Connect with us
Thursday,19-December-2024
Breaking News

Business

How three young informants made tech giant Google cough up Rs 1,338 cr fine

Published

on

Three young informants, Umar Javeed, Aaqib and Sukarma Thapar finally forced the tech giant, Google to cough up a whooping fine of Rs 1,338 crore for abusing its dominant position in multiple markets with its Android mobile operating system.

While Umar Javeed and Sukarma Thapar were then working as research associates with the CCI, Umar’s younger brother Aaqib was then a law student in the University of Kashmir.

The CCI, the national competition regulator, is responsible for promoting competition and preventing activities that have an appreciable adverse effect on market competition in India.

Umar and Aaqib belong to the Valley.

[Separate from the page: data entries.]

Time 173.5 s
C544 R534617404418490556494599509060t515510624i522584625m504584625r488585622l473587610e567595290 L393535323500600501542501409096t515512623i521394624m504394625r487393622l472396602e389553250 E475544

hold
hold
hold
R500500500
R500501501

That Google was abusing its dominant position in multiple markets was the complaint filed by the three young informants in 2018.

The three young informants are all lawyers now, with Umar working at a public sector undertaking, Aaqib a practicing advocate in Delhi and Sukarma an independent consultant for law and policy.

Umar said that compiling evidence was a tough task because they only had access to consumer-facing information to support their cause.

“We can look at an Android phone and say there are some Google-owned apps that cannot be deleted even if we wanted to, but besides that, as consumers, we have little information on how exactly Android smartphone manufacturers and app developers are affected by the role Google plays in the Android ecosystem,” he explained.

Aaqib said that the three of them were already interested in how the digital market was shaping up in India and how the policies and laws governing technology were influencing consumers and tech companies.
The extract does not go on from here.